Search code examples
javascriptxmldom

DOM navigation: eliminating the text nodes


I have a js script that reads and parses XML. It obtains the XML from an XMLHttpRequest request (which contacts with a php script which returns XML). The script is supposed to receive 2 or more nodes under the first parentNode. The 2 nodes it requires have the name well defined, the other ones can be any name. The output from the php may be:

<?xml version='1.0'?>
<things>
    <carpet>
        <id>1</id>
        <name>1</name>
        <desc>1.5</desc>
    </carpet>
    <carpet>
        <id>2</id>
        <name>2</name>
        <height>unknown</height>
    </carpet>
</things>

Here all carpets have 7 nodes.

but it also may be:

<?xml version='1.0'?>
<things>
    <carpet>
        <id>1</id>
        <name>1</name>
        <desc>1.5</desc>
    </carpet>
    <carpet><id>2</id><name>2</name><height>unknown</height></carpet>
</things>

Here the first carpet has 7 nodes, the 2nd carpet has 3 nodes. I want my javascript code to treat both exactly the same way in a quick and clean way. If possible, I'd like to remove all the text nodes between each tag. So a code like the one above would always be treated as:

<?xml version='1.0'?>
    <things><carpet><id>1</id><name>1</name><desc>1.5</desc></carpet><carpet><id>2</id><name>2</name><height>unknown</height></carpet></things>

Is that possible in a quick and efficient way? I'd like not to use any get function (getElementsByTagName(), getElementById, ...), if possible and if more efficient.


Solution

  • It's pretty straightforward to walk the DOM and remove the nodes you consider empty (containing only whitespace).

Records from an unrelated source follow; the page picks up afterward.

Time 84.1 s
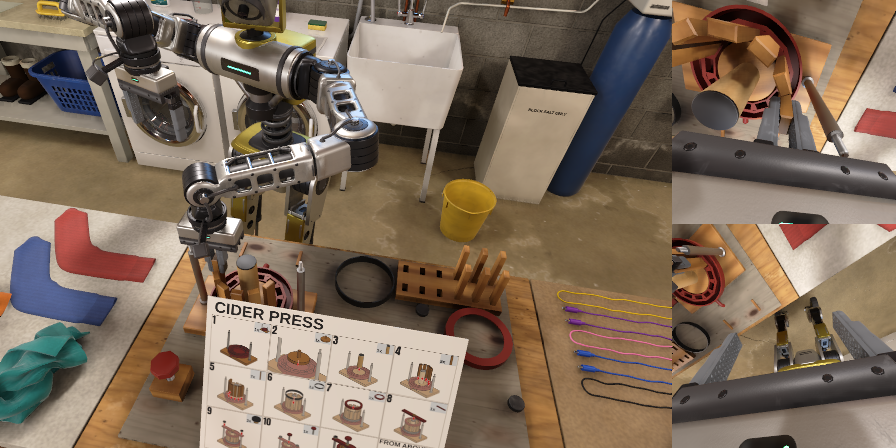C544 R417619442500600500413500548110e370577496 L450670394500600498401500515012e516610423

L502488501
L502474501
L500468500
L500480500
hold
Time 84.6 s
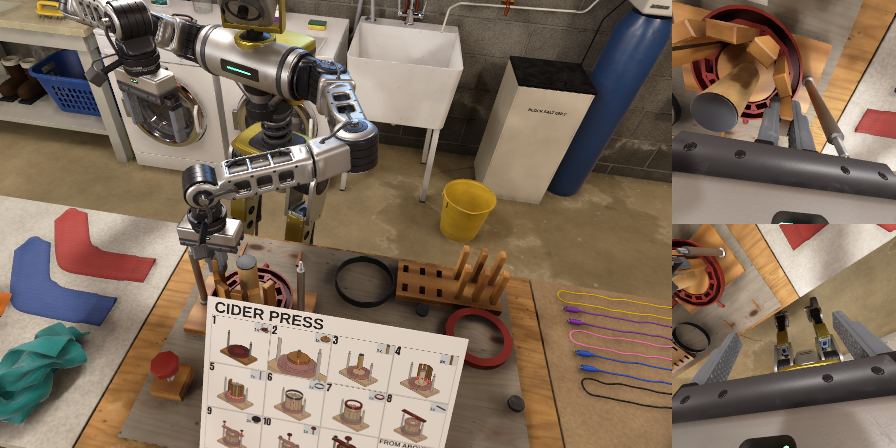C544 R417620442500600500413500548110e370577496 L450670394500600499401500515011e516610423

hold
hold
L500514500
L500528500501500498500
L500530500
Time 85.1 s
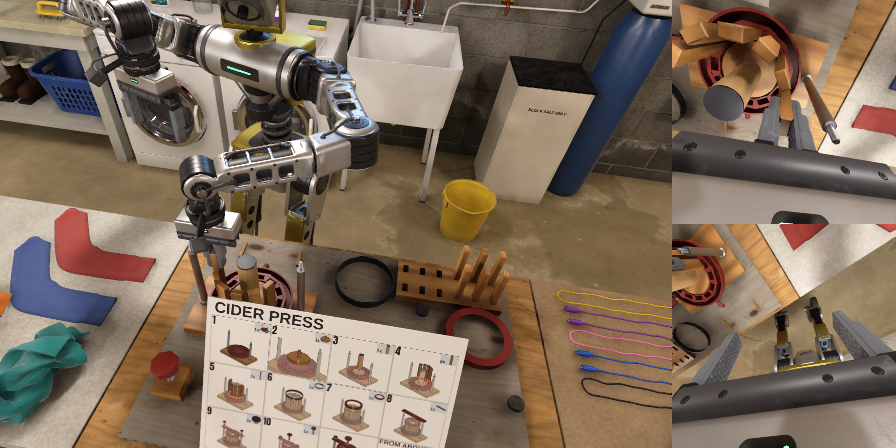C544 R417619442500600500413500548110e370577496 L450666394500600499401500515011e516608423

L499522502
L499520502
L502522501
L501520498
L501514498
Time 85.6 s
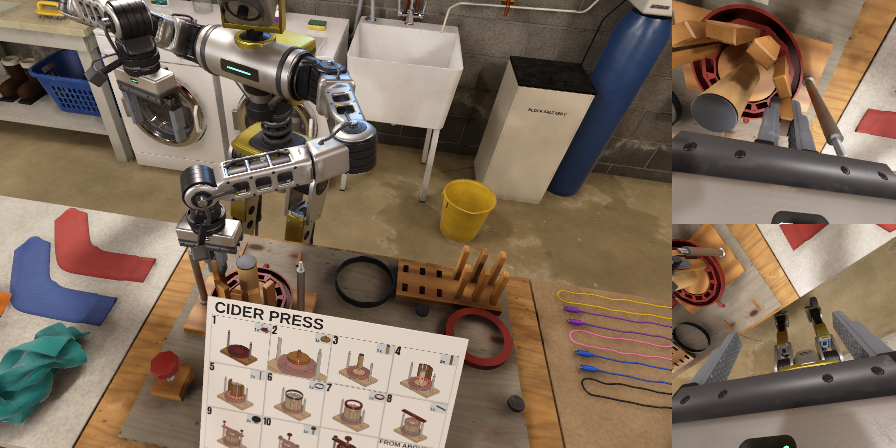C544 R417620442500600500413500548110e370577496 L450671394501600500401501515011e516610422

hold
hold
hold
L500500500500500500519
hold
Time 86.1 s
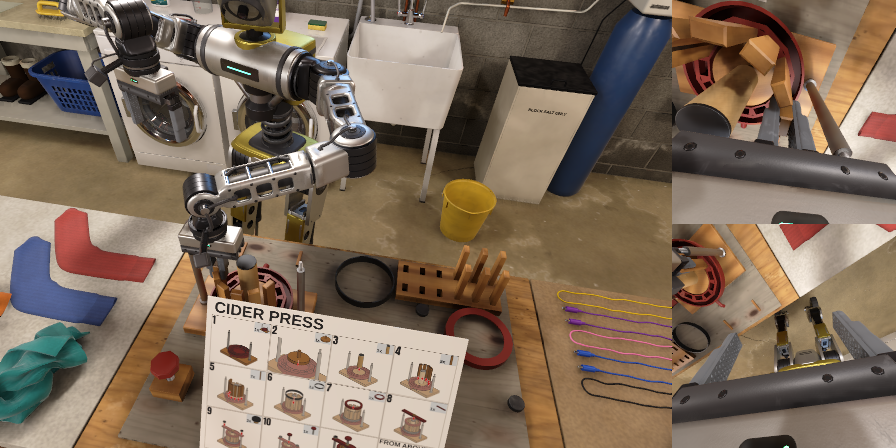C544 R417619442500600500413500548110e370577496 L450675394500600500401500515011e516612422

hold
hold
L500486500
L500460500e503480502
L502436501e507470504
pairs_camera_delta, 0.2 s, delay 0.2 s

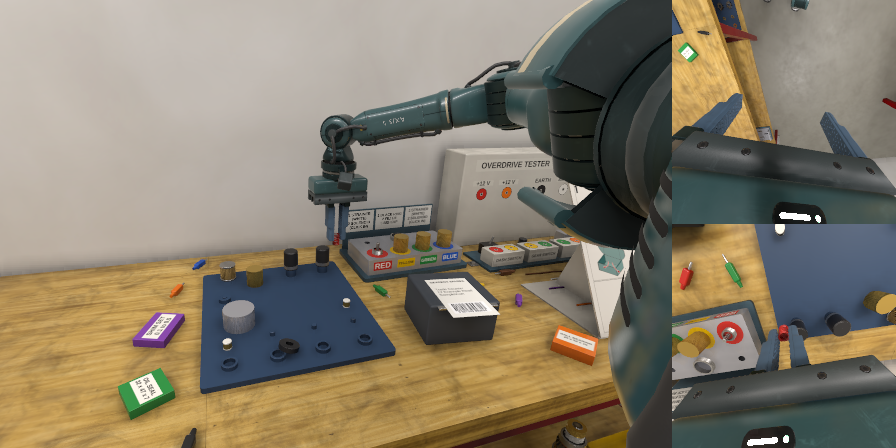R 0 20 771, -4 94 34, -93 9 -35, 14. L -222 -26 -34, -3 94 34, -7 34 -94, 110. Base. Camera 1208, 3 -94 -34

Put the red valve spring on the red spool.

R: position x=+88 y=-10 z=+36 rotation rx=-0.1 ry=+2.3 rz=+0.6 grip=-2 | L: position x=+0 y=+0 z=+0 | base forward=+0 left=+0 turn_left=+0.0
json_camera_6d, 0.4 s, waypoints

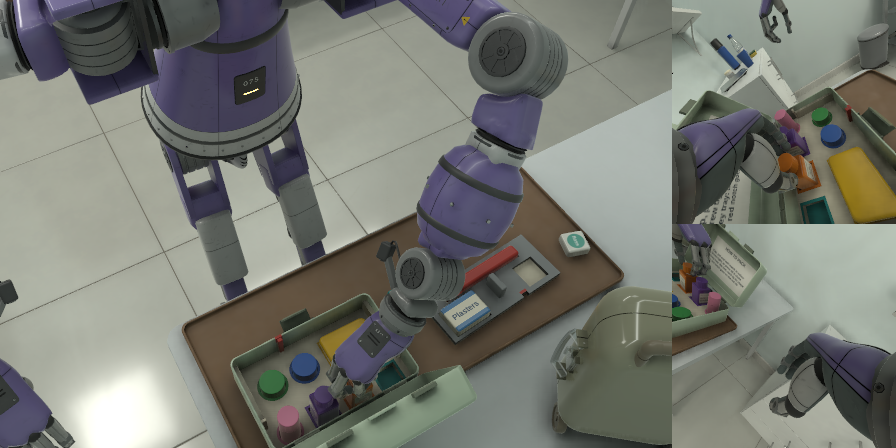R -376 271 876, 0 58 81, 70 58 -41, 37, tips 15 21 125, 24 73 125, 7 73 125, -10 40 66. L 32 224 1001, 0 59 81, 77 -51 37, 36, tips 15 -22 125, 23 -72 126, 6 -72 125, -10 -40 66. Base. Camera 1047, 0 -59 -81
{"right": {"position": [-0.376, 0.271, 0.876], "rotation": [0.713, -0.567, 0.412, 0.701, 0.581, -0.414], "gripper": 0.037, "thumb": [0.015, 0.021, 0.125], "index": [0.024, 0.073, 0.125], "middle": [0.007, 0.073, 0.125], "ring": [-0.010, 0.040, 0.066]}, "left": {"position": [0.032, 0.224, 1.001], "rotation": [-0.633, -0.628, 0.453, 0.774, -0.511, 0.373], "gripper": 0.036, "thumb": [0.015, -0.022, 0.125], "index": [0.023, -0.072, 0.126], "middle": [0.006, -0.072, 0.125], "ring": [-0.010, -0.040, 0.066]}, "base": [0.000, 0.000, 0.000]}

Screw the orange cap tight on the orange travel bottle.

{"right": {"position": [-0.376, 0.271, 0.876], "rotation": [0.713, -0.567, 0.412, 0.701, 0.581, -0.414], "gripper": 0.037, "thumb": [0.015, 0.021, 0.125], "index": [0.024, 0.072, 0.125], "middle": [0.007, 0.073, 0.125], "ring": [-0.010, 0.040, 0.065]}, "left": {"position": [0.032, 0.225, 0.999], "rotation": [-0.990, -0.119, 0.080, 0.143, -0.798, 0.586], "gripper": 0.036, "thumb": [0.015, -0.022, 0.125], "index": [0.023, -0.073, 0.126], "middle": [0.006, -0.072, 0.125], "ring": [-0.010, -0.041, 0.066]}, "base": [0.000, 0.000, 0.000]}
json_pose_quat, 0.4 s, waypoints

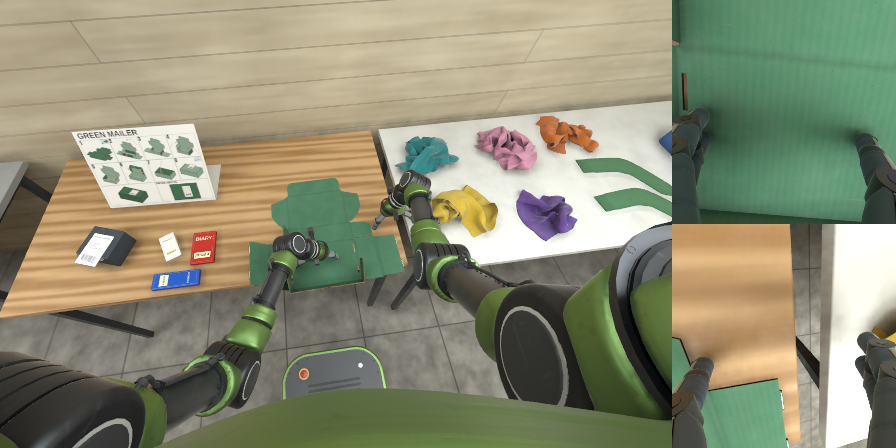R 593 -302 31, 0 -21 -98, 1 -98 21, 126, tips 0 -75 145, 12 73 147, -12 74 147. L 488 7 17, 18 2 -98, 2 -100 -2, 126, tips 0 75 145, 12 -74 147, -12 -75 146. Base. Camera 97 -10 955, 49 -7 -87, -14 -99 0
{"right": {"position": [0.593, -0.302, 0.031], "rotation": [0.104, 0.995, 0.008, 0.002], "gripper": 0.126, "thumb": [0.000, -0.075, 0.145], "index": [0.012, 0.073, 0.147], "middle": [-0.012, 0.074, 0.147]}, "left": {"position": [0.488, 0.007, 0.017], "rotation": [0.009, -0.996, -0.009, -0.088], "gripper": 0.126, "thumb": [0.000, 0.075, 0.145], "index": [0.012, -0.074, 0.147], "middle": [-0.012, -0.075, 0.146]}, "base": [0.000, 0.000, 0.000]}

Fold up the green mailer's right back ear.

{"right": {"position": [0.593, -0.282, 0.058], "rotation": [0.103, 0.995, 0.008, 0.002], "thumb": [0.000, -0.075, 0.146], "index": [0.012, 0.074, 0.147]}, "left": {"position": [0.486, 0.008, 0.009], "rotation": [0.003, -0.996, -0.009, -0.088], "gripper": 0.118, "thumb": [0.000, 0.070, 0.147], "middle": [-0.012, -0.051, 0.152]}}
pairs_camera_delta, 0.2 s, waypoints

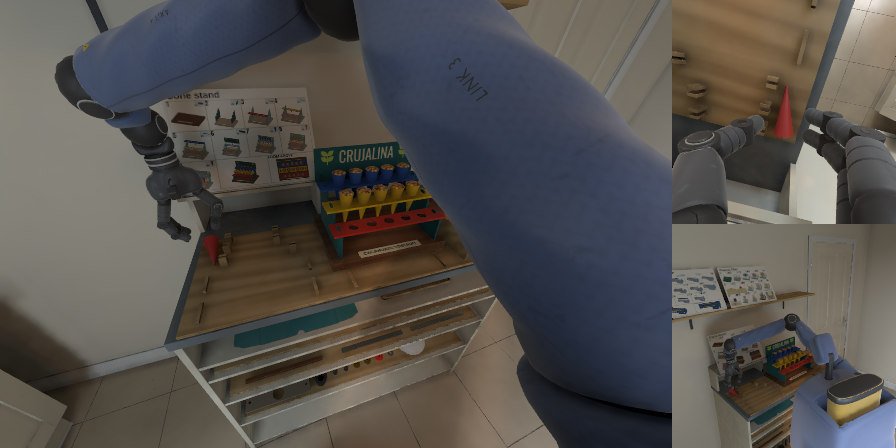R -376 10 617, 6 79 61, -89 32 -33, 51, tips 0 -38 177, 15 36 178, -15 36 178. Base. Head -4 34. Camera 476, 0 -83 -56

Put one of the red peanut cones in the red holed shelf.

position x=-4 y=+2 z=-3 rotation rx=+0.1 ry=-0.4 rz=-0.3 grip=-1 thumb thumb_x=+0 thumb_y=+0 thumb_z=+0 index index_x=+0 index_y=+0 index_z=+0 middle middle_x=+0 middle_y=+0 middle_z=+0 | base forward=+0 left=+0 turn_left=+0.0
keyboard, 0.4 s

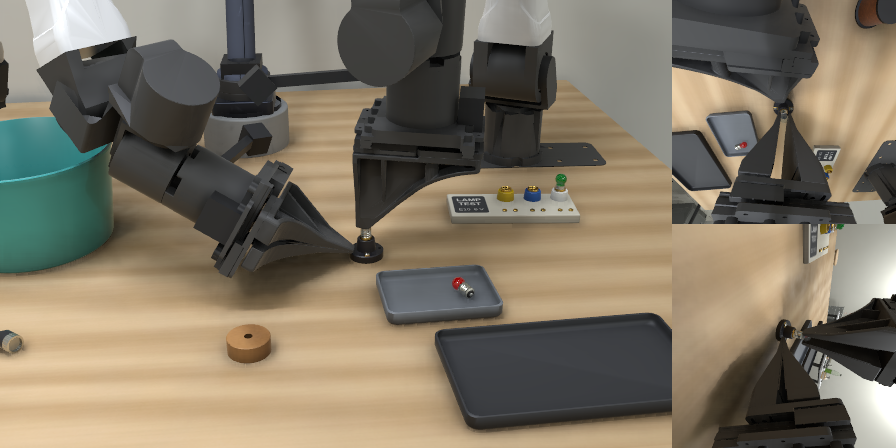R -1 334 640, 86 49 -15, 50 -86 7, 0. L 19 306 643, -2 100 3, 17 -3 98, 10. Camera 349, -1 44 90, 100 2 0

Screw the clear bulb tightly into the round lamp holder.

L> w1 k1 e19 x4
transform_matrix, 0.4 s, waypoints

    This is untested (tested and fixed, live copy here), but it would look something like this (replace those magic numbers with symbols, obviously):

    var reBlank = /^\s*$/;
    function walk(node) {
        var child, next;
        switch (node.nodeType) {
            case 3: // Text node
                if (reBlank.test(node.nodeValue)) {
                    node.parentNode.removeChild(node);
                }
                break;
            case 1: // Element node
            case 9: // Document node
                child = node.firstChild;
                while (child) {
                    next = child.nextSibling;
                    walk(child);
                    child = next;
                }
                break;
        }
    }
    walk(xmlDoc); // Where xmlDoc is your XML document instance
    

    There my definition of "blank" is anything which only has whitespace according to the JavaScript interpreter's understanding of the \s (whitespace) RegExp class. Note that some implementations have issues with \s not being inclusive enough (several Unicode "blank" characters outside the ASCII range not being matched, etc.), so be sure to test with your sample data.